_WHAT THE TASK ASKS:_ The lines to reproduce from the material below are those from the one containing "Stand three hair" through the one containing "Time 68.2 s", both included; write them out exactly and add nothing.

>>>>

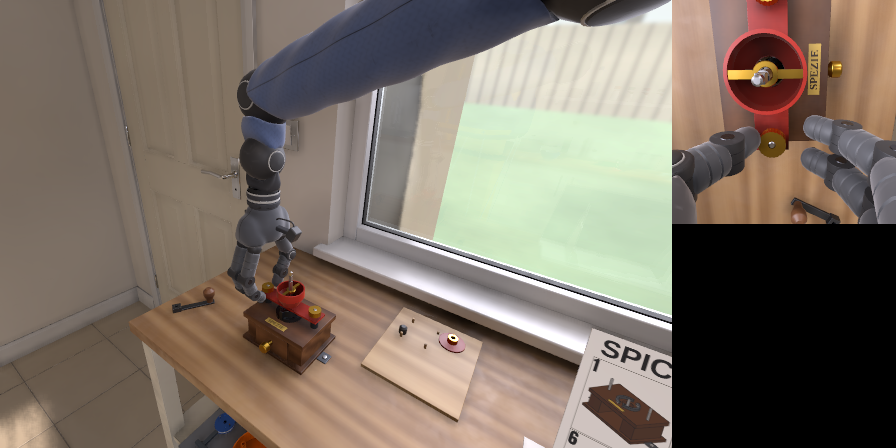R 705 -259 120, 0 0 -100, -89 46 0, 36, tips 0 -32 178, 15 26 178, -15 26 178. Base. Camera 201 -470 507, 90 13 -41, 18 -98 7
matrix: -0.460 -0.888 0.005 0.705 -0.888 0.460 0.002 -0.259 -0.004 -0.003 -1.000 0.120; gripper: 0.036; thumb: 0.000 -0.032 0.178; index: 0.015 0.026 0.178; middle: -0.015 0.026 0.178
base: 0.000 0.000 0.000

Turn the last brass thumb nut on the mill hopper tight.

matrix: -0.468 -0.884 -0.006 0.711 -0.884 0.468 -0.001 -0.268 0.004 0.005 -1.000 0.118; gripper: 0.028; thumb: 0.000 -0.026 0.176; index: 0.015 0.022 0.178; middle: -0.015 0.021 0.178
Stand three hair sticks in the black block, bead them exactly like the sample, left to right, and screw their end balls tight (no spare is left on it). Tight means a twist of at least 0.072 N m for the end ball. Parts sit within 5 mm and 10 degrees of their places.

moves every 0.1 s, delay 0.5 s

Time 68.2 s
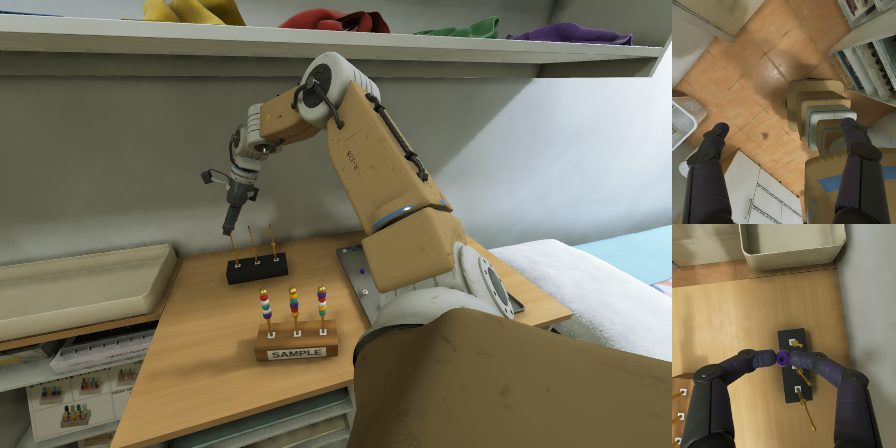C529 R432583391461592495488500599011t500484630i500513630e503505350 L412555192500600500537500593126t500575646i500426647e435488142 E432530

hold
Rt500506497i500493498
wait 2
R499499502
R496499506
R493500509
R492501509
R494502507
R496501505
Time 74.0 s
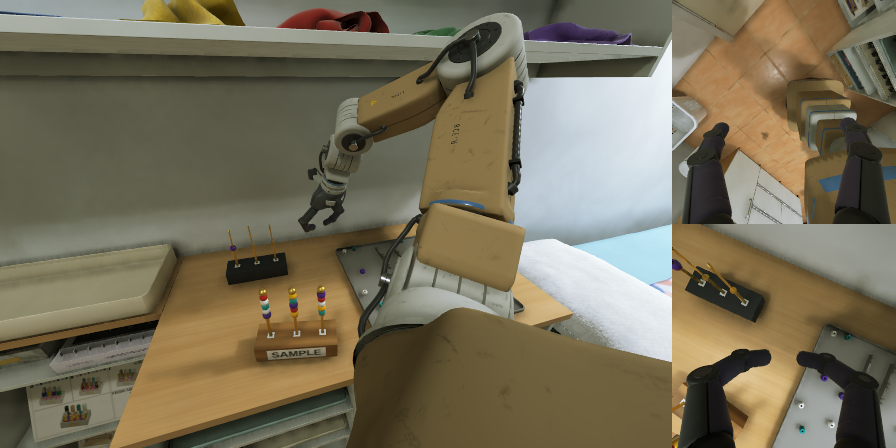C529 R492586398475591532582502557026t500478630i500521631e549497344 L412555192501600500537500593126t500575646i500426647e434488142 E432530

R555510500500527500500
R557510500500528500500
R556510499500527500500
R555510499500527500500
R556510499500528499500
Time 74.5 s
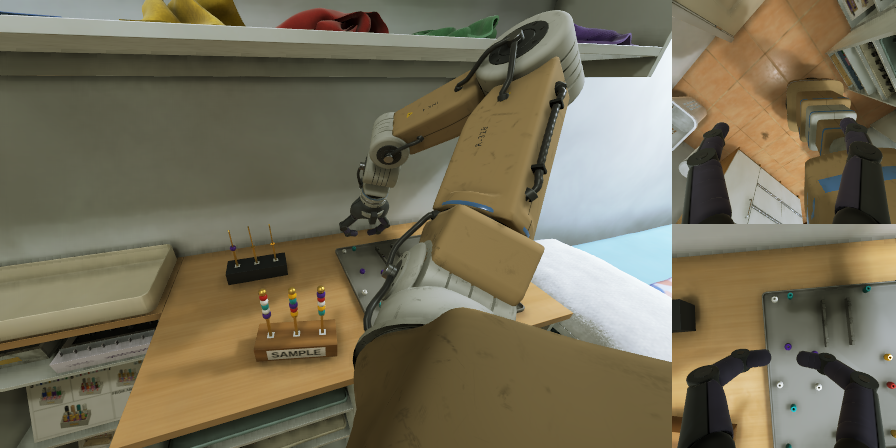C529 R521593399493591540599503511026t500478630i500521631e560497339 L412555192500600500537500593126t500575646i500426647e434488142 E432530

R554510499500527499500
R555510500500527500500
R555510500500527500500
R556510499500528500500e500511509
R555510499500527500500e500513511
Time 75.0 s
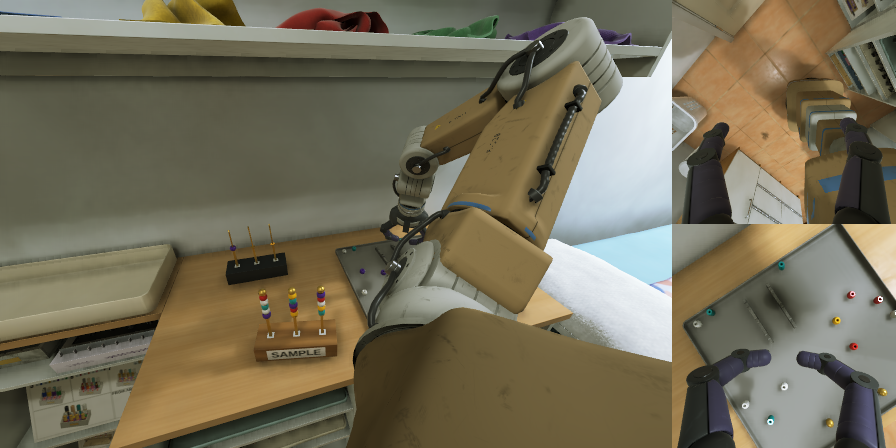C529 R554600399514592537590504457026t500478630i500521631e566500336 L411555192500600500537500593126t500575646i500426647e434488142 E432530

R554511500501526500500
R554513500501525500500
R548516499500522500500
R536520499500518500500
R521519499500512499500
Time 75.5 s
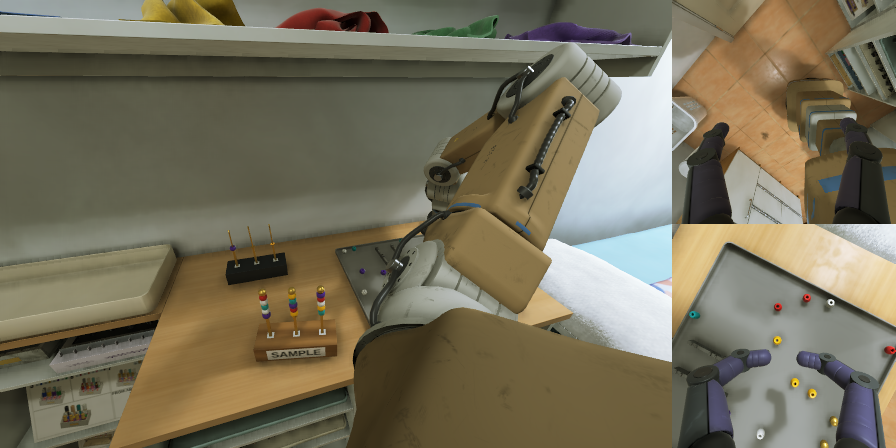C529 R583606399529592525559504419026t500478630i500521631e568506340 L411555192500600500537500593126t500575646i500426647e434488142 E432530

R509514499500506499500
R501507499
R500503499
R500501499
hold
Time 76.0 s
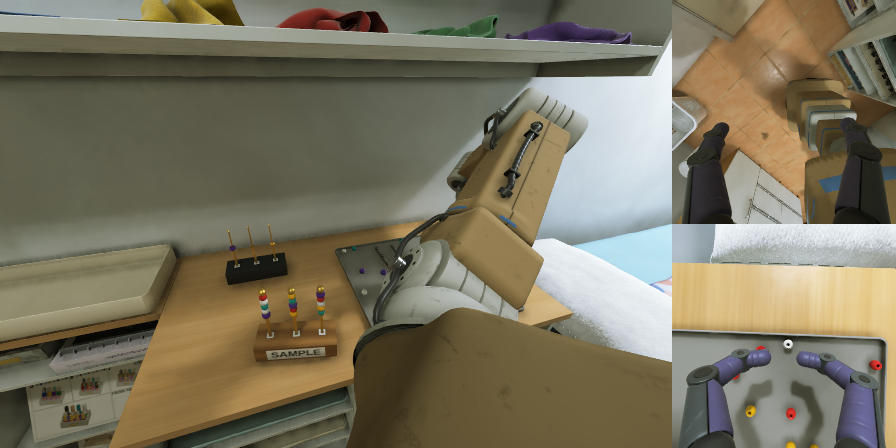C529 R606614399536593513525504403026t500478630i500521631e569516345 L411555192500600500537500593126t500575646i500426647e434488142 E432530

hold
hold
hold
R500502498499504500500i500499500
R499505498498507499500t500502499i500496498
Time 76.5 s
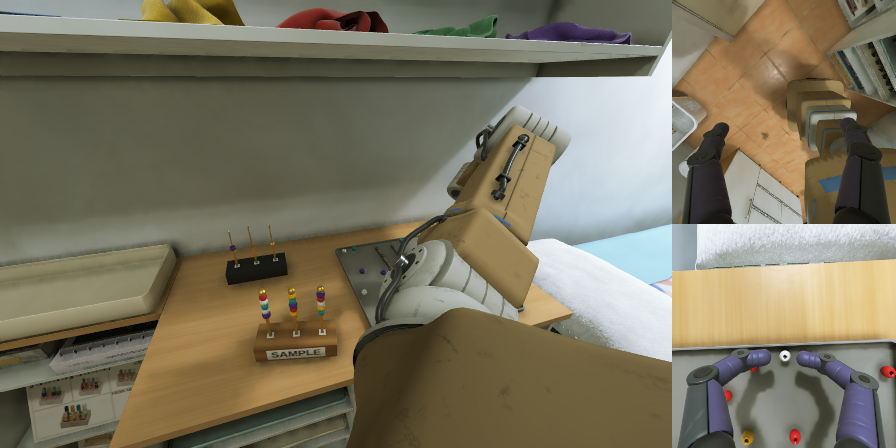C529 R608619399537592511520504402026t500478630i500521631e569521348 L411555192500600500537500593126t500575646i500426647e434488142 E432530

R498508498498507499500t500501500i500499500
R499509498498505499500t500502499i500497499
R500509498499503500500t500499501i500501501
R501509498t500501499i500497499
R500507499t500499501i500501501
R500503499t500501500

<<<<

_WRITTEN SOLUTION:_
Stand three hair sticks in the black block, bead them exactly like the sample, left to right, and screw their end balls tight (no spare is left on it). Tight means a twist of at least 0.072 N m for the end ball. Parts sit within 5 mm and 10 degrees of their places.

moves every 0.1 s, delay 0.5 s

Time 68.2 s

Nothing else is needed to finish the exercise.